The challenge with culture is that it can't be changed overnight, she says, and you need senior leaders who are absolutely committed to it and lead by their own example for the long term.
"As you know, people will take their lead from senior leaders, including myself, and if we aren't being authentic, so aren't walking the walk, or aren't behaving as we say we all should, then that's where we're very mindful of catching that."
Diversity has become an important subset of her work at Lion, and one she is very passionate about.
"It's really important when we're talking about diversity, it's about diversity of thought and perspective.
"We've got to be just very conscious that we keep coming back to that higher level."
Davies says thinking more diversely requires a high degree of trust - something that underpins the culture at Lion - because it means pushing boundaries and challenging established perspectives.
Often there are untapped opportunities to get different perspectives from staff already in the business, she says.
One of the best conversations she had recently was a 10-minute taxi ride with some recent graduates, which gave her the chance to pick their brains about their thoughts on Lion's culture.

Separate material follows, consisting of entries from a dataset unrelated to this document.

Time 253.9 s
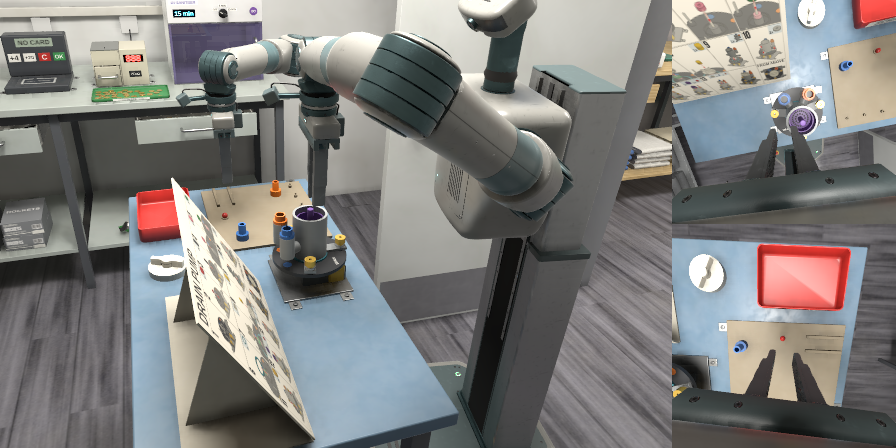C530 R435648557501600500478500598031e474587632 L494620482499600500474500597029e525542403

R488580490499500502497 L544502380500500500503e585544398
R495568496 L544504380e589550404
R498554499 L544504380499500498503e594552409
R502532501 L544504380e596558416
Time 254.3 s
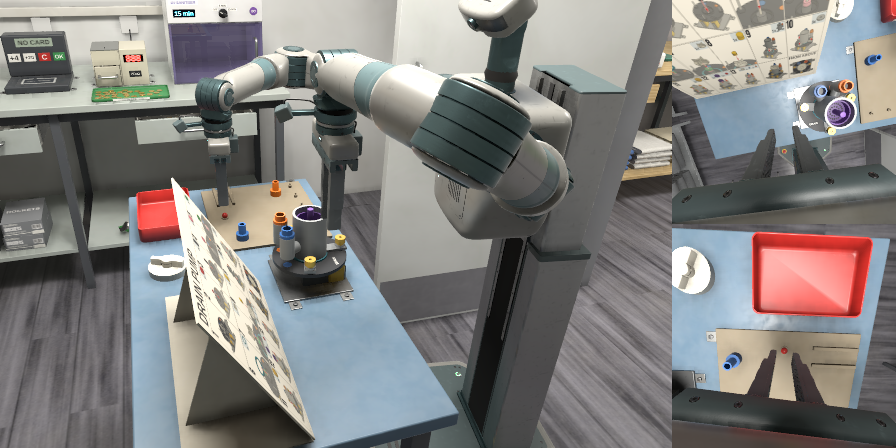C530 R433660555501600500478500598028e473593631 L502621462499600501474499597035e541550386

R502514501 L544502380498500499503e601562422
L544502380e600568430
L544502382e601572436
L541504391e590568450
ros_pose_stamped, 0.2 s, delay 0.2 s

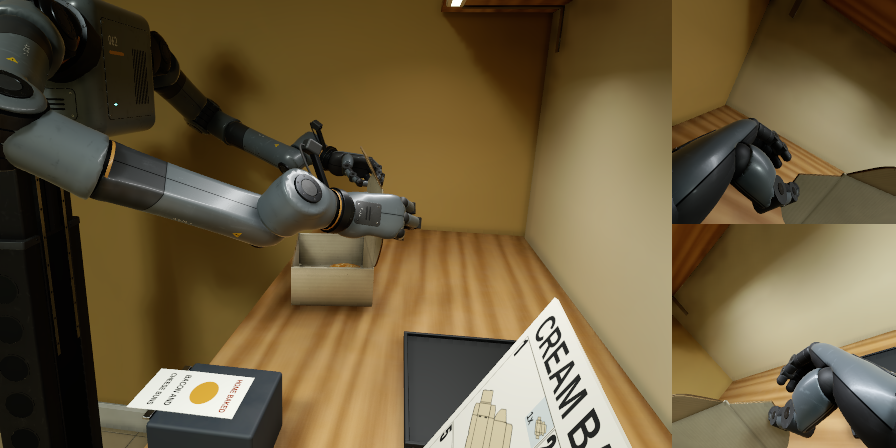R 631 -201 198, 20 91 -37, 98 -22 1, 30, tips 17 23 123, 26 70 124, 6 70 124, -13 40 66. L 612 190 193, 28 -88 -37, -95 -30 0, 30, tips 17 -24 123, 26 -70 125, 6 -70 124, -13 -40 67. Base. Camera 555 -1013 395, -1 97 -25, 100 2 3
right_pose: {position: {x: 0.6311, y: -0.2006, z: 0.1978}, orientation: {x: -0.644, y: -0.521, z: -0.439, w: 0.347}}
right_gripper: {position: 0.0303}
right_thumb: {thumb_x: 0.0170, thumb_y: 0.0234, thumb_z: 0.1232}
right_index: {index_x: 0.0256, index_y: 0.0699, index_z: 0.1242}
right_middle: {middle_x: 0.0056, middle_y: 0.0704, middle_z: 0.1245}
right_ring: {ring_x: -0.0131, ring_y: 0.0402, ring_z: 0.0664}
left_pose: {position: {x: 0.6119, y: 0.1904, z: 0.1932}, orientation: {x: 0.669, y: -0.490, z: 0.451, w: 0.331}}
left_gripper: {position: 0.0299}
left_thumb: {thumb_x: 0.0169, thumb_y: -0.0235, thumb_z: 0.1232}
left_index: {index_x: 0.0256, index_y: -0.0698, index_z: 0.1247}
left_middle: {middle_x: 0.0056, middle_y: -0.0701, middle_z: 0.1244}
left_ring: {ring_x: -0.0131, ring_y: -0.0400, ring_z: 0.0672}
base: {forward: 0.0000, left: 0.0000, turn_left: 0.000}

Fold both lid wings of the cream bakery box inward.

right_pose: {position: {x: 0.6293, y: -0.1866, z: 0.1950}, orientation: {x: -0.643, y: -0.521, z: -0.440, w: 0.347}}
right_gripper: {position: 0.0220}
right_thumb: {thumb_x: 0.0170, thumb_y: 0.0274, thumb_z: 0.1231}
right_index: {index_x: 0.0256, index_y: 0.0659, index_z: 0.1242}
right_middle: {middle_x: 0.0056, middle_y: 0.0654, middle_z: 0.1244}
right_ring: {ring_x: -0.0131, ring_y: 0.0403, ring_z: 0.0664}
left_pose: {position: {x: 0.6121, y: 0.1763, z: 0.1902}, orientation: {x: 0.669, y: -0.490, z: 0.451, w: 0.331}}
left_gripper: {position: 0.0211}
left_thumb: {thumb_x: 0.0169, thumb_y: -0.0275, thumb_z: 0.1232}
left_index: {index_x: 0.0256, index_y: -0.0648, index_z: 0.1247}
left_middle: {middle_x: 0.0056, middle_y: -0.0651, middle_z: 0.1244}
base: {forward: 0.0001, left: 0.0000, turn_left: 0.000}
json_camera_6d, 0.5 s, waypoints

"We can all get really busy in our roles and I've been much more conscious recently to make sure that I am taking the time to get out there, talk to people, seek out different perspectives, and get away from my desk.
"Those have been the couple of things that I have been really mindful to do so that I can bring other perspectives."
Davies does admit to missing the finance side of the business but is also thrilled to have taken her career in a different direction.
"Every day I come into work now I think I am so glad that I came to understand that this is what I wanted to do, and talked about it and kept looking for opportunities, because I feel like I've got the best job in the world.
"I feel like I can really make a difference here - I love it."